In the preceding weeks, Melania Trump had been accused of plagiarizing a speech by First Lady Michelle Obama in her RNC speech; Trump had gotten into a public, ugly quarrel with the Gold Star family of fallen soldier Humayun Khan; he had refused to endorse prominent Republican Paul Ryan, alienating many members of his own party; he had encourage Russian hackers to delve into Hillary Clinton’s emails; and he had suggested that “Second Amendment people” could intervene if Hillary Clinton were elected.

TIME’s cover responding to the controversies was simple: An illustration by artist Edel Rodriguez of Trump’s face, literally melting, with the single word, “Meltdown.”

If you followed the election at all (or were simply a human in the world at the time), you know that the events of the summer were far from the last controversies to erupt during Trump’s campaign. In October, TIME revisited the “Meltdown” cover after a series of seemingly-damning events for Trump: The release of the Access Hollywood video showing him bragging about sexually assaulting women; a stream of accusations from multiple women that Trump had sexually harassed them; Trump’s erratic performances in his debates against Hillary Clinton; and a number of Republicans rescinding their endorsement of the candidate.

For the new cover, TIME had Rodriguez return to the “Meltdown” illustration and take it further — instead of Trump’s face melting, the cover shows him as a liquid puddle on the floor. The caption: “Total Meltdown.”

Looking at these covers alongside President-elect Trump’s “Person of the Year” cover is jarring, to say the least. Many people (myself included) were utterly confident that Trump’s “Total Meltdown” meant that he would never make it to the White House, and yet, here we are, in our very own dystopian future.

The ironic thing here is that, if you follow TIME’s narrative of the election, it’s around the time when the “Total Meltdown” cover came out — when Hillary Clinton’s win seemed all but assured — that the Clinton campaign made a fatal error that contributed to Trump’s shocking victory in November. In his “Person of the Year” article about Trump, TIME’s Washington Bureau Chief, Michael Scherer, points out that, for much of the campaign, Clinton delivered a crucial message about the American economy, assuring voters that she would work to protect American jobs and lift up American workers who felt they had been forgotten by leaders in Washington.

However, in the final weeks of the campaign, provoked by Trump’s unprecedented and offensive behavior, Clinton changed her strategy. “No presidential candidate in American history had done or said so many outlandish and offensive things as Trump,” Scherer writes. “… For a Clinton campaign aiming to re-create Obama’s winning coalitions, all of this proved too large a target to pass up.” Scherer argues that Clinton shifted her message away from the economy to focus instead on “a moral argument about Trump’s character.” And though the move was successful for some voters (she did, after all, win the popular vote by 2.5 million), it hurt her in the crucial Rust Belt region (especially in Michigan, Ohio, Pennsylvania, and Wisconsin) and, Scherer suggests, ultimately cost her the election.
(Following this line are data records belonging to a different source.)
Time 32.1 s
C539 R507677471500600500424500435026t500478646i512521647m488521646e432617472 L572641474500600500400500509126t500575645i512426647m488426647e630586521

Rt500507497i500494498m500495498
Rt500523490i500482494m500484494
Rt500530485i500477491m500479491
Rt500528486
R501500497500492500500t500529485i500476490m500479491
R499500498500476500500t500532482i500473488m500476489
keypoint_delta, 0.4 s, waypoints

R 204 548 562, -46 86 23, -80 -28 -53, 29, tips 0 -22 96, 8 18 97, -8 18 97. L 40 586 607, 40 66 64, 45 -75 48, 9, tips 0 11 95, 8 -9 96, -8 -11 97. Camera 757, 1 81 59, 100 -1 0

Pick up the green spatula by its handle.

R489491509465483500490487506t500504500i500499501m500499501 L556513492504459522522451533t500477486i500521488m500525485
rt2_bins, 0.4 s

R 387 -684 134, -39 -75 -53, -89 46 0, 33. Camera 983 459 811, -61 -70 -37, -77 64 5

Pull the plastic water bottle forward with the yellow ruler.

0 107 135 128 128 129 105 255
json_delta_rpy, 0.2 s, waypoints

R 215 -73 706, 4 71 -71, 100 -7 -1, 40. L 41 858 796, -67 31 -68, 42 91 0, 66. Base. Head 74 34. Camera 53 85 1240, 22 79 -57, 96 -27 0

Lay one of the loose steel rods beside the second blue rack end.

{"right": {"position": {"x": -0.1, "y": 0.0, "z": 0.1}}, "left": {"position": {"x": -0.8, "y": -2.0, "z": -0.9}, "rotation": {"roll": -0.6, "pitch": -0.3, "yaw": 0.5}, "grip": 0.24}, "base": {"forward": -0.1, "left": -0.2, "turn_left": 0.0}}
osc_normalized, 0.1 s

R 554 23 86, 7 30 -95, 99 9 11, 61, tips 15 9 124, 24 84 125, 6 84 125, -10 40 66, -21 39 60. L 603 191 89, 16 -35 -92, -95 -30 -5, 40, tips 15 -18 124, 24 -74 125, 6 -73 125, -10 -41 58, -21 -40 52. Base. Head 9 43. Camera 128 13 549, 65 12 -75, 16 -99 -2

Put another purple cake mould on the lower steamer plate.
Looking at these TIME covers side by side highlights the strange imperviousness of Donald Trump, a man who has, somehow, weathered controversy after controversy without penalty, a man with an endless stream of offensive statements and scandals that would likely tank another politician’s career, but that only seem to bolster his popularity. However you feel about the President-elect, that Teflon-like power certainly makes him a “Person of the Year” for 2016 — for better or for worse.